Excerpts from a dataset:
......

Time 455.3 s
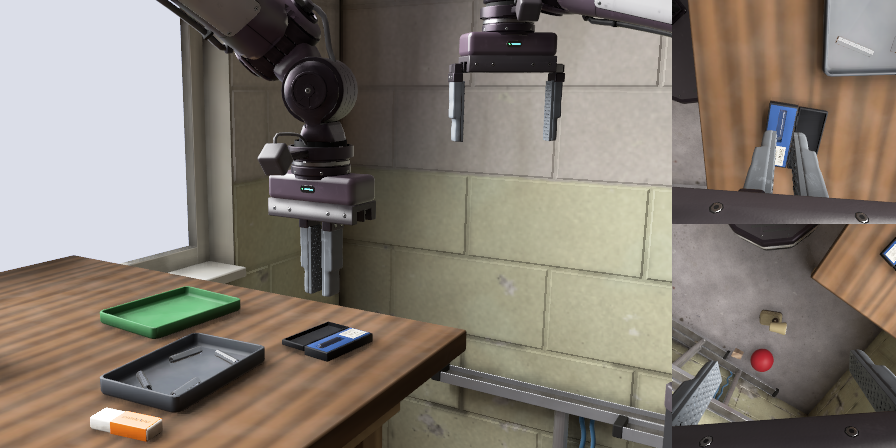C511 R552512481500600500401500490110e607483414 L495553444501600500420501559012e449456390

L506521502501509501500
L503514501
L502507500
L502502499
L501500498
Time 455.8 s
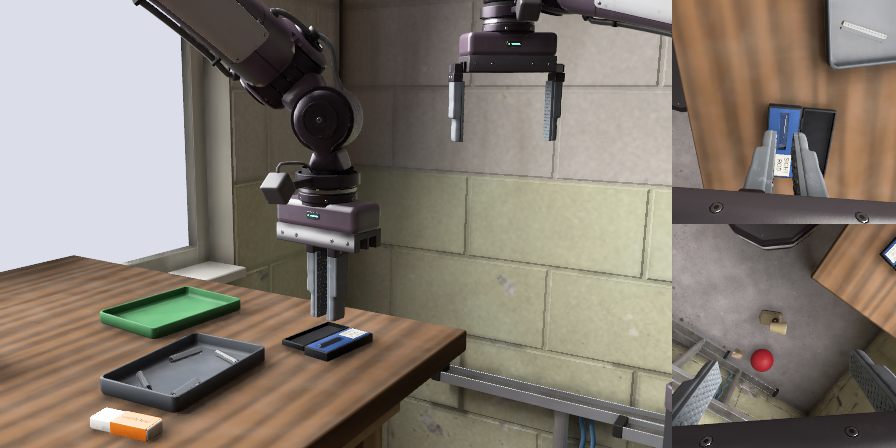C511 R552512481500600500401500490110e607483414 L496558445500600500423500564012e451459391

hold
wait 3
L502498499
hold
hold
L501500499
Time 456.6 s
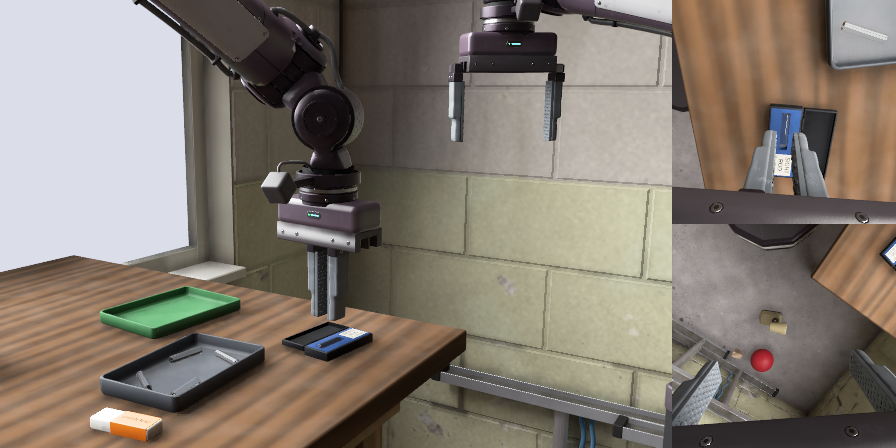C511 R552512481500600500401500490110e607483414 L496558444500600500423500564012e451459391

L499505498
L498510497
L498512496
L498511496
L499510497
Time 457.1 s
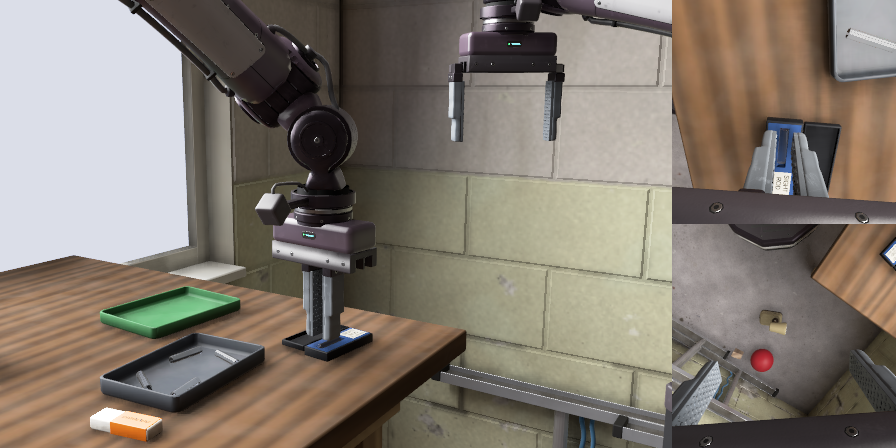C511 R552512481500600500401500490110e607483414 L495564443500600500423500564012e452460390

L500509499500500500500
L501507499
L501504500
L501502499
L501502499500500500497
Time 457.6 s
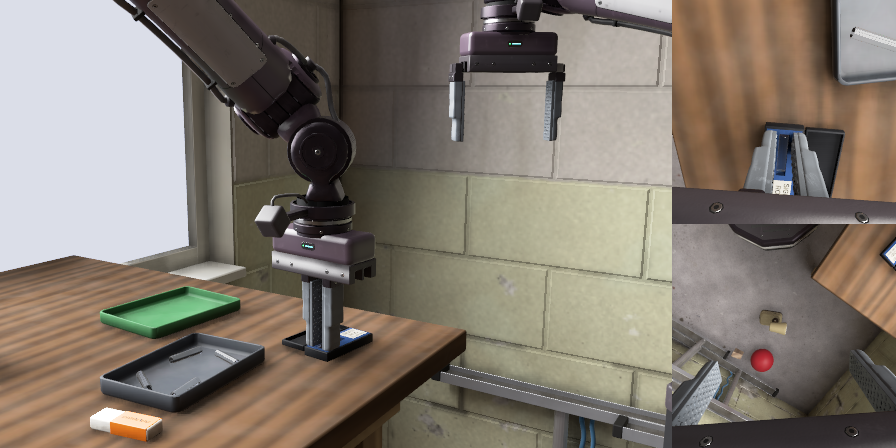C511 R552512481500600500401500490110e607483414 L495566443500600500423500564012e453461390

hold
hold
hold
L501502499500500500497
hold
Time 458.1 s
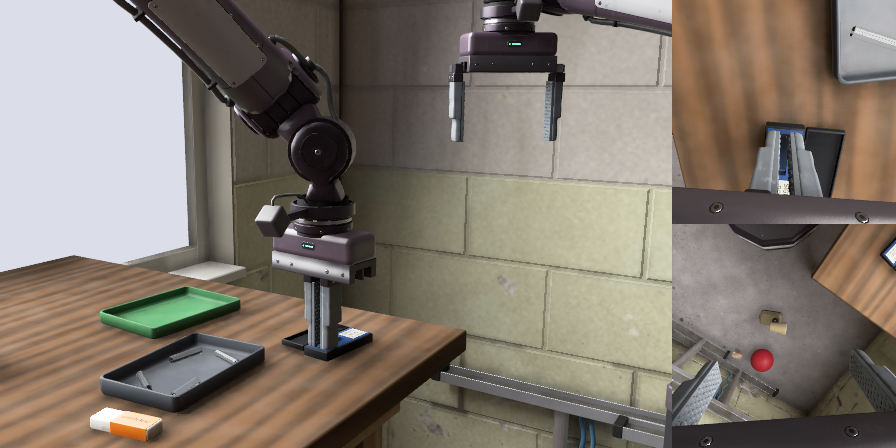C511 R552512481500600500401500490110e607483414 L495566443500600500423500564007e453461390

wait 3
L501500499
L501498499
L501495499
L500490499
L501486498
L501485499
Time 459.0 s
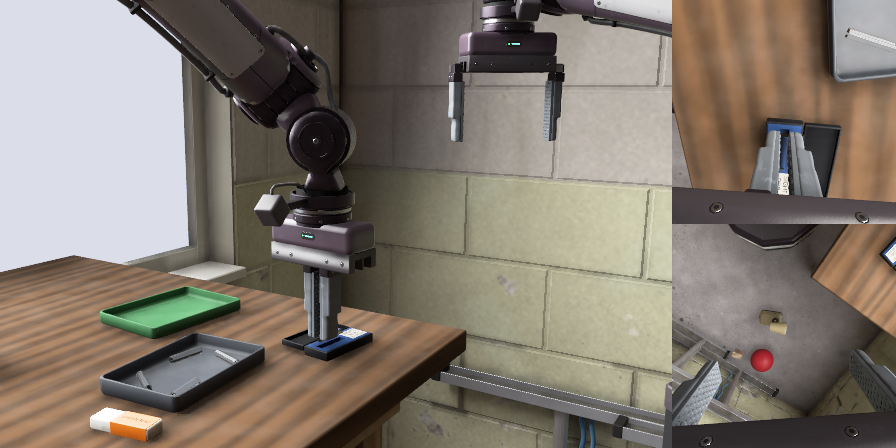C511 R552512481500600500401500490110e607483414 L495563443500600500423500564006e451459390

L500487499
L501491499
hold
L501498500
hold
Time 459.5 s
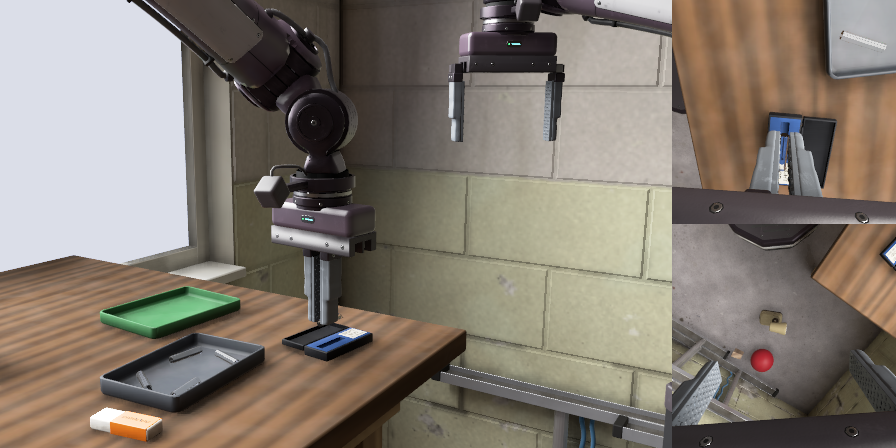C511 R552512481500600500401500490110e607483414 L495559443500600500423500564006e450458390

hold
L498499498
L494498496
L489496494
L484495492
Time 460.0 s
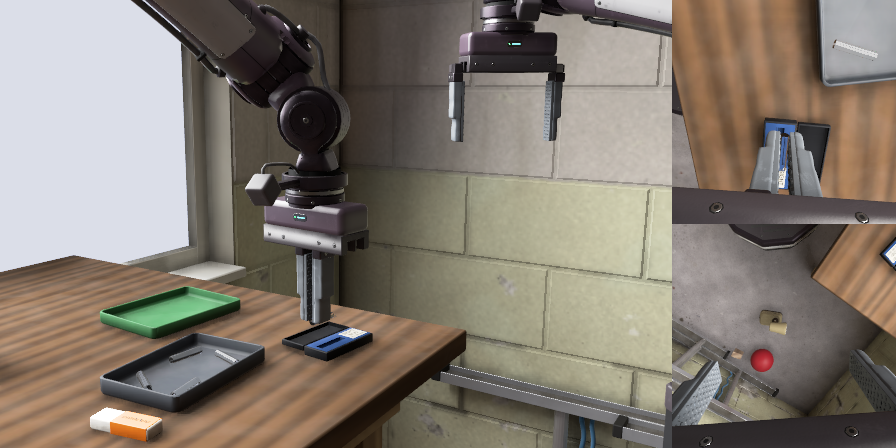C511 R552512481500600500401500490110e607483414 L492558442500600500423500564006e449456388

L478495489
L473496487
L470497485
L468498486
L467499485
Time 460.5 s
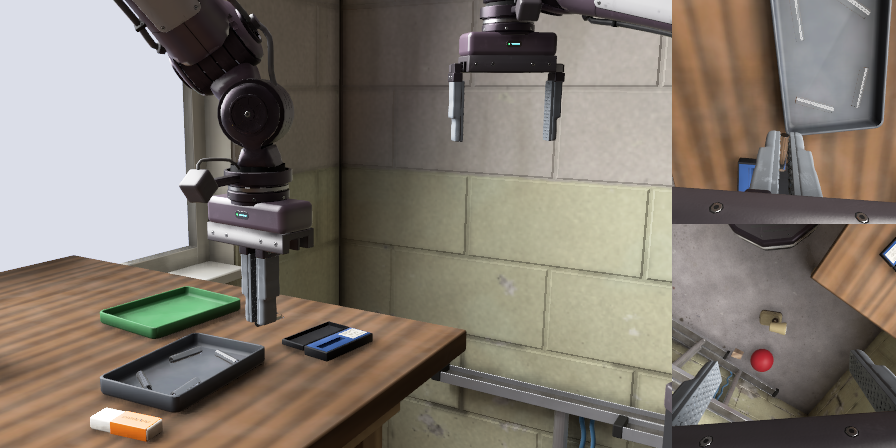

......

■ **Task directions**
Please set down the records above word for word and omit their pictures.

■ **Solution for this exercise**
Time 455.3 s
C511 R552512481500600500401500490110e607483414 L495553444501600500420501559012e449456390

L506521502501509501500
L503514501
L502507500
L502502499
L501500498
Time 455.8 s
C511 R552512481500600500401500490110e607483414 L496558445500600500423500564012e451459391

hold
wait 3
L502498499
hold
hold
L501500499
Time 456.6 s
C511 R552512481500600500401500490110e607483414 L496558444500600500423500564012e451459391

L499505498
L498510497
L498512496
L498511496
L499510497
Time 457.1 s
C511 R552512481500600500401500490110e607483414 L495564443500600500423500564012e452460390

L500509499500500500500
L501507499
L501504500
L501502499
L501502499500500500497
Time 457.6 s
C511 R552512481500600500401500490110e607483414 L495566443500600500423500564012e453461390

hold
hold
hold
L501502499500500500497
hold
Time 458.1 s
C511 R552512481500600500401500490110e607483414 L495566443500600500423500564007e453461390

wait 3
L501500499
L501498499
L501495499
L500490499
L501486498
L501485499
Time 459.0 s
C511 R552512481500600500401500490110e607483414 L495563443500600500423500564006e451459390

L500487499
L501491499
hold
L501498500
hold
Time 459.5 s
C511 R552512481500600500401500490110e607483414 L495559443500600500423500564006e450458390

hold
L498499498
L494498496
L489496494
L484495492
Time 460.0 s
C511 R552512481500600500401500490110e607483414 L492558442500600500423500564006e449456388

L478495489
L473496487
L470497485
L468498486
L467499485
Time 460.5 s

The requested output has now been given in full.